Lettre n. 101

 
 

 

Hoa-Lo-Pa, ce 24. IX. 1939.

 

Ma chère Anna,

il y a six mois que tu ne m'as pas écrit. Je pense méchamment que c'est parce que, dans ma dernière lettre, je t'avais demandé un service ! Bon, que fais­tu chérie dans un pays qui est en guerre. Ainsi donc, il nous faudra toucher du doigt les horreurs dont on nous a bourré les oreilles et les yeux. Il nous faudra, surtout, être héroïques, comme nos prédécesseurs. Sommes-nous prêts ? Il nous faut porter la croix. Ah ! ce n'est pas du tout agréable de porter la croix. J'ai compris un peu ce que ces terribles mots si répétés, si peu pris au sérieux, ont de grave pour notre pauvre caeur. Porter la croix, cela signifie ne plus savoir où donner de la tête, espérer contre l'espérance, croire contre toutes les apparences, aimer quand rien n'est aimable. C'est difficile, n'est-ce pas ? Qui est donc notre Dieu, puisque, pour le servir un peu, un peu comme ça, il faut tant de courage ?

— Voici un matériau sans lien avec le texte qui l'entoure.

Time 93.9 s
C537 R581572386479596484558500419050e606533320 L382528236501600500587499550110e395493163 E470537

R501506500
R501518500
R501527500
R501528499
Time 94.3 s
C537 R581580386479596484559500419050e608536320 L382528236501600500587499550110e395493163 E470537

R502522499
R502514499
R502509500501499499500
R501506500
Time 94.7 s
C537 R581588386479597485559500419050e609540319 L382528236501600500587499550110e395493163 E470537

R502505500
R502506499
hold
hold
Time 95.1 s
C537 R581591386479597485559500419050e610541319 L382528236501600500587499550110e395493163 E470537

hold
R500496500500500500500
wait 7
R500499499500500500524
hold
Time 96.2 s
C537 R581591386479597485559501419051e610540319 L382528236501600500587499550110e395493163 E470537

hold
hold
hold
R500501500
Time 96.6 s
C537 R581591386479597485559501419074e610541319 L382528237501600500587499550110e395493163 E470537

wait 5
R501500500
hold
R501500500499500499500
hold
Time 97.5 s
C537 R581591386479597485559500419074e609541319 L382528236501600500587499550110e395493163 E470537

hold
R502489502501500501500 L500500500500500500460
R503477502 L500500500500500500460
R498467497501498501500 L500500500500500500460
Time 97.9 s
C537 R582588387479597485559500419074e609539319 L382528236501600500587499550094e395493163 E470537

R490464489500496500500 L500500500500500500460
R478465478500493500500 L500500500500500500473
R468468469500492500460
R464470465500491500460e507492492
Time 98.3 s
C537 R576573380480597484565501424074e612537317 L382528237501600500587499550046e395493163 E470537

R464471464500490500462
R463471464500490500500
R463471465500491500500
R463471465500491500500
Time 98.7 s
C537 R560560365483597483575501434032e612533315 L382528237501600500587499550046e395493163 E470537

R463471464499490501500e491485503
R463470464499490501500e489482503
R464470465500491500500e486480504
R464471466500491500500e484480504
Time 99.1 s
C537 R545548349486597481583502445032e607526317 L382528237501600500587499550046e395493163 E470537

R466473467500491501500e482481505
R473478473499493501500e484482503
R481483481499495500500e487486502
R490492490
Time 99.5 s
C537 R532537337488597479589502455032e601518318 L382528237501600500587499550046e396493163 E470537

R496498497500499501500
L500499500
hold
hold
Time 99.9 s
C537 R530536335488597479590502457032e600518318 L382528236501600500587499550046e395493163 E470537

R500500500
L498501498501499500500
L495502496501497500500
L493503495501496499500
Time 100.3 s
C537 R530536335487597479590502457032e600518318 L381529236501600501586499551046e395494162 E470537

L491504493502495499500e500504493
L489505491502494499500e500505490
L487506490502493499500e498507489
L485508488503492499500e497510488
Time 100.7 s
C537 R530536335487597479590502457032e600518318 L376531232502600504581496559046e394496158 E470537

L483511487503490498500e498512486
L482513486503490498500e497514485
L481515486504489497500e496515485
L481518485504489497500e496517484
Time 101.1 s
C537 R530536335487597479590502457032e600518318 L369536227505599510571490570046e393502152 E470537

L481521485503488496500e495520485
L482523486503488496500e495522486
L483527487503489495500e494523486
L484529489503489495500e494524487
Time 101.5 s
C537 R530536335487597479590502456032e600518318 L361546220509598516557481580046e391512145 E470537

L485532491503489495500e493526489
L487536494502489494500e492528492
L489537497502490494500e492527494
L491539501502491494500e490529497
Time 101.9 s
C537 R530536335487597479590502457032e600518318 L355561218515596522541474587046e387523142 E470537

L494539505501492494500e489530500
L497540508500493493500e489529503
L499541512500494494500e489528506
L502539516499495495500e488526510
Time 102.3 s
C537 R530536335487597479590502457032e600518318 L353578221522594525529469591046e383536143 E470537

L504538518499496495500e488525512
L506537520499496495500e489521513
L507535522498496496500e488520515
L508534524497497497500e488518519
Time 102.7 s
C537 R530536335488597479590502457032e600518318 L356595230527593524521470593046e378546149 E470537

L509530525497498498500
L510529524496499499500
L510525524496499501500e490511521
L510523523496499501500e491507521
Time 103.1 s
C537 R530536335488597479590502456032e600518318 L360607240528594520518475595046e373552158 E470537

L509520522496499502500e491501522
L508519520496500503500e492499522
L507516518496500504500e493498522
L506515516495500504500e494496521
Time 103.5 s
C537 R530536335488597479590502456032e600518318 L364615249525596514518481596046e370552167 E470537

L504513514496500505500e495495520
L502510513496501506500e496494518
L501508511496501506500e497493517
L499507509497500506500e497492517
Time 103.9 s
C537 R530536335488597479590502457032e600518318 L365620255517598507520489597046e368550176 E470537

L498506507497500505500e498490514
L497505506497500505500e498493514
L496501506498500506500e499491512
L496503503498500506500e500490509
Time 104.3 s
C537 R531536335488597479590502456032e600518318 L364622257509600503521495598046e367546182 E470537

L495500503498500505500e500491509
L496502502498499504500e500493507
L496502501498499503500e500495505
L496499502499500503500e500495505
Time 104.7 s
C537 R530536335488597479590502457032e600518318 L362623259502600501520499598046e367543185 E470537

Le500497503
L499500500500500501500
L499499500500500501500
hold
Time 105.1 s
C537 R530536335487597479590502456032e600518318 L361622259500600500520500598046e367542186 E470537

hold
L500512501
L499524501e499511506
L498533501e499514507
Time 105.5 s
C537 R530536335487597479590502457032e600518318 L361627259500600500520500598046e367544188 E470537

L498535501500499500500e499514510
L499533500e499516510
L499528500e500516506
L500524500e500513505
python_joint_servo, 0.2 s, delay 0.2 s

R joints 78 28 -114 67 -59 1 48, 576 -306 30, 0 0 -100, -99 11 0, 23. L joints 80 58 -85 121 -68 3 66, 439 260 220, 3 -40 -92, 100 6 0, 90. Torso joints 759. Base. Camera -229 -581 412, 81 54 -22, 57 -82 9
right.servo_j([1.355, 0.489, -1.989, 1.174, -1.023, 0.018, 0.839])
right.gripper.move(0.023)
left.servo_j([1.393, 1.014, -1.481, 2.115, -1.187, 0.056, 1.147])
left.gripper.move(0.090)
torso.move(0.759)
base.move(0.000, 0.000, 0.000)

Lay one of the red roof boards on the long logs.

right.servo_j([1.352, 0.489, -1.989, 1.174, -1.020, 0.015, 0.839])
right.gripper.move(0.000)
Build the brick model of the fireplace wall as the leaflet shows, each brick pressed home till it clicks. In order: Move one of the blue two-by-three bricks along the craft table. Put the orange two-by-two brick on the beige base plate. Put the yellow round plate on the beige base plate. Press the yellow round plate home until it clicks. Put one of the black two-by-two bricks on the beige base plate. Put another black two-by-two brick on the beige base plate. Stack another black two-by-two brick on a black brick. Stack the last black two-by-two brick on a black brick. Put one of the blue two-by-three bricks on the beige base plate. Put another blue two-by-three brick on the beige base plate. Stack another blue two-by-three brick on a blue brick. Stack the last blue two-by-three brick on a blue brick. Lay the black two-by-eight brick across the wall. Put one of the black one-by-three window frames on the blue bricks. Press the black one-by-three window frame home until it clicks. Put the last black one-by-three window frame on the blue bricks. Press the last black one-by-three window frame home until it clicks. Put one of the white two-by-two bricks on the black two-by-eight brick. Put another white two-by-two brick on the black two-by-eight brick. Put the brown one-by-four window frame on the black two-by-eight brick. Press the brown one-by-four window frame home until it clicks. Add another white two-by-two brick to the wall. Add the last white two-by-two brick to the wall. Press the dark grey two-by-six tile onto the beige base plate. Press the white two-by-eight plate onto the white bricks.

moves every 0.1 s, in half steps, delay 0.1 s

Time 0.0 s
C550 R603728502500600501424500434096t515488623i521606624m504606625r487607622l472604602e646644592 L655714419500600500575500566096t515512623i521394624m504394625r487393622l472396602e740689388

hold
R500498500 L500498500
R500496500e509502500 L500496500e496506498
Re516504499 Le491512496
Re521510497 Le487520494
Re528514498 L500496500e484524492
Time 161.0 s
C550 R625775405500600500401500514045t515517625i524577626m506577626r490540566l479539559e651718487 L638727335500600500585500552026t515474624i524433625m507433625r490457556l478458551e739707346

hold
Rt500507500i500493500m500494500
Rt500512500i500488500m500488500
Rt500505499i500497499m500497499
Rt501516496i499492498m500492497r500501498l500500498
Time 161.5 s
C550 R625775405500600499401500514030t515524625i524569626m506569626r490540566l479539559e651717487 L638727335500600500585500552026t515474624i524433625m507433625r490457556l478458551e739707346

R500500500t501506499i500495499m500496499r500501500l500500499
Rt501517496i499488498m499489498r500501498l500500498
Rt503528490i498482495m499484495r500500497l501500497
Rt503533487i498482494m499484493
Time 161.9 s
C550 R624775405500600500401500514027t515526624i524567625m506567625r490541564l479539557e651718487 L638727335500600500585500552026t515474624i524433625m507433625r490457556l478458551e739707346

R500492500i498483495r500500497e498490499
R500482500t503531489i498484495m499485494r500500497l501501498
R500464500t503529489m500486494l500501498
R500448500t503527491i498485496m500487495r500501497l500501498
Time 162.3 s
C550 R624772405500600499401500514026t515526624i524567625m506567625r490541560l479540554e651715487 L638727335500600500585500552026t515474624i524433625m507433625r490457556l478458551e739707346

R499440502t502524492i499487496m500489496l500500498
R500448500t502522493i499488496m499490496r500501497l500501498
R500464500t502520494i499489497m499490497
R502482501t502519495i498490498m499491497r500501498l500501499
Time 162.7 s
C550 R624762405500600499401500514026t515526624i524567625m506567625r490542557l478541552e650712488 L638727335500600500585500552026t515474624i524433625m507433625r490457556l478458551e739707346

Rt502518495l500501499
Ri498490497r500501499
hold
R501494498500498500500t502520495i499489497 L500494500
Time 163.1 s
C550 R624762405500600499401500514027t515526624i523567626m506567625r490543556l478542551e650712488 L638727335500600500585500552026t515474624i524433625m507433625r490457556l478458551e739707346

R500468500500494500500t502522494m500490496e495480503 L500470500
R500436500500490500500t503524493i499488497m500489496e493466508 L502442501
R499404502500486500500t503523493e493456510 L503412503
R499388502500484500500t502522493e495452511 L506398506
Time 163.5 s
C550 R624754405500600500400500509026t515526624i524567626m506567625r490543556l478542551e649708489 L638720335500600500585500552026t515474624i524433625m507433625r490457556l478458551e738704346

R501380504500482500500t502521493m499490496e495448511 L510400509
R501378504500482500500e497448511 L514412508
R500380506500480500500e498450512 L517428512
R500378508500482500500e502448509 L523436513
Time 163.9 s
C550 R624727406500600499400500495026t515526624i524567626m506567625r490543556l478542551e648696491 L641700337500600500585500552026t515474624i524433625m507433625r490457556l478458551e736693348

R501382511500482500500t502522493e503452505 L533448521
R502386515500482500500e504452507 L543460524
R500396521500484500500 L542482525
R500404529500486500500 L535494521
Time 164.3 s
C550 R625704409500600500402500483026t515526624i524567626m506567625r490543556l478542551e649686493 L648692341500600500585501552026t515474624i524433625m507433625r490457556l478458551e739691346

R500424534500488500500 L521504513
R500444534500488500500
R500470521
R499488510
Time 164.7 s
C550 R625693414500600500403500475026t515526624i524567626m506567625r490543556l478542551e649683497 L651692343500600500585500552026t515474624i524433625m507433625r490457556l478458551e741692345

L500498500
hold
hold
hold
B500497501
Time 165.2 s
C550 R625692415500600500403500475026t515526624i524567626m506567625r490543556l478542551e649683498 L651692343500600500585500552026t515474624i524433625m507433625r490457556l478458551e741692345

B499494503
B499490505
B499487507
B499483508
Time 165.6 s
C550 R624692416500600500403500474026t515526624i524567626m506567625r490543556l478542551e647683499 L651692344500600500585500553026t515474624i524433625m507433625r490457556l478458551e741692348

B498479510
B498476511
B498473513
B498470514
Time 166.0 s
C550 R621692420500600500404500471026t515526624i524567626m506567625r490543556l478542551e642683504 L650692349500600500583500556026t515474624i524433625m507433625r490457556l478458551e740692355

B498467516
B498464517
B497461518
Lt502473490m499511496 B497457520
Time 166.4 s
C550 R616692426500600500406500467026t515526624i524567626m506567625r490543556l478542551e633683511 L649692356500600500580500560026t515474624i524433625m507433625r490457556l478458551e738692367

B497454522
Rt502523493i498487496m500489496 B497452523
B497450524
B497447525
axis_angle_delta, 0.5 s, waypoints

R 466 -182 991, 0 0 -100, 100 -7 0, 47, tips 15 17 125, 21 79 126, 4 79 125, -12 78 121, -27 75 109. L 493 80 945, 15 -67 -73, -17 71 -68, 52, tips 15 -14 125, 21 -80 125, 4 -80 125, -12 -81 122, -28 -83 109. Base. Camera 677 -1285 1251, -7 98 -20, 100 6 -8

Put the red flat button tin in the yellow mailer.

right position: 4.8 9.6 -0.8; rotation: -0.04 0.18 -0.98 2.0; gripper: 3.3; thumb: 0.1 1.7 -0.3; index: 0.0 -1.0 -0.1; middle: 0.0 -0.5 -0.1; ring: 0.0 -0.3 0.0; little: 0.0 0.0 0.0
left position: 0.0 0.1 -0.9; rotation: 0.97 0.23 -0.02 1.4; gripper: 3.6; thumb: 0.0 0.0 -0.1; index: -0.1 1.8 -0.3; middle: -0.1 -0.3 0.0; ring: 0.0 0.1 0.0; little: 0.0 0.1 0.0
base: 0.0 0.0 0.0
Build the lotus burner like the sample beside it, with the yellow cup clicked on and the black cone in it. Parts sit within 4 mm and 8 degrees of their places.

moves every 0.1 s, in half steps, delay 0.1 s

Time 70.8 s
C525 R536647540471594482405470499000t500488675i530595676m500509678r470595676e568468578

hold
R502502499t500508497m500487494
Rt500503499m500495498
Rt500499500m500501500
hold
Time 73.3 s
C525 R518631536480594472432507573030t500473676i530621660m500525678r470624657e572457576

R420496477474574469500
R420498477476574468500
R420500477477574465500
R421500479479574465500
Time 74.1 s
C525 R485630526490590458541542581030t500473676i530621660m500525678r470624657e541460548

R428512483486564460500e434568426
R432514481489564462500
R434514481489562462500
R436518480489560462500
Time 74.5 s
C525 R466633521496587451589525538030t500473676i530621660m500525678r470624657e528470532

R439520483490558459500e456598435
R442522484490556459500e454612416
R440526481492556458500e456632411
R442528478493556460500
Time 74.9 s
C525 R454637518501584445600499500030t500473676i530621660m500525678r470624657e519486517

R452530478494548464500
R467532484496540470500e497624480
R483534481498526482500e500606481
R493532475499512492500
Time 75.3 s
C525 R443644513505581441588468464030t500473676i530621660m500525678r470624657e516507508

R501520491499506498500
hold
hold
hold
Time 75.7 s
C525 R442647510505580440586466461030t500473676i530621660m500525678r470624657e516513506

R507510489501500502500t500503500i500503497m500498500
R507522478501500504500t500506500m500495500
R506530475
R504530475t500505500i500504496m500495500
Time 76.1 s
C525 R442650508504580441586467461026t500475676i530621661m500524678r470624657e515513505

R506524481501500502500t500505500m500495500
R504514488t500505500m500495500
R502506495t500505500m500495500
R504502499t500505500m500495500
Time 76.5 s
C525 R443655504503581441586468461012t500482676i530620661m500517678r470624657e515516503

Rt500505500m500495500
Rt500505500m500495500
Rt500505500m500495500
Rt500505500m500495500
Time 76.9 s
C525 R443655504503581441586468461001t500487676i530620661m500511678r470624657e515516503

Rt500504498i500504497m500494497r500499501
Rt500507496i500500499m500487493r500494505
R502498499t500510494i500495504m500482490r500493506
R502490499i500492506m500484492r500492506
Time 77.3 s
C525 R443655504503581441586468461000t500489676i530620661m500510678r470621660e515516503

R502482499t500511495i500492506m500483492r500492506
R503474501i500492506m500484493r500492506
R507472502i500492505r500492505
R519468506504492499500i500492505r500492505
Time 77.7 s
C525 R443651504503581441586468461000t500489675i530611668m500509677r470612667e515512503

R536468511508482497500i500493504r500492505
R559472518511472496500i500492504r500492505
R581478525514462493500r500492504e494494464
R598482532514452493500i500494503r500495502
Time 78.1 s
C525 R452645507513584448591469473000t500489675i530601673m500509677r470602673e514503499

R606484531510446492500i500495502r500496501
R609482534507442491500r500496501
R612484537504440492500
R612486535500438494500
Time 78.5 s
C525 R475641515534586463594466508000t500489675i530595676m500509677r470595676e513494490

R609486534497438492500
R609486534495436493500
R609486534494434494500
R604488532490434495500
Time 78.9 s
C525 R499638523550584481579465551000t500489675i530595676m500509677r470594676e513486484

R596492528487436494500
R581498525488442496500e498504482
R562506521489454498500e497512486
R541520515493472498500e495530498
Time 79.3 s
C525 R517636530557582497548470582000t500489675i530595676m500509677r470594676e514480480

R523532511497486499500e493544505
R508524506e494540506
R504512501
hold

Oui, ma chère, je suis en proie à toutes sortes de difficultés pécuniaires, difficultés d'approvisionnement, difficultés de ceci et de cela. Le diable s'y met et il tient bon. Avec tes prières, ce qu'il y a de certain, c'est que je ne flancherai pas non plus.

Mon école, somme toute, prospère. J'ai lancé un théâtre qui a réussi. Je vais commencer, les travaux des champs une fois finis, toute une série de prédications, d'où j'espère tirer quelques baptêmes. Sois avec moi.

Et pour toi, aussi, fais du bien, du bien à tout le monde. Tout le monde en mérite, parce que tout le monde est misérable.

Respectueuses salutations à ta Révérende Mère et à toutes les Soeurs.

M. Tornay.

 

N. B. Ma nouvelle adresse ne change rien. Écris toujours à Weisi. De Weisi ici, il n'y a pas de poste. Les deux villages ne sont distants que de deux heures.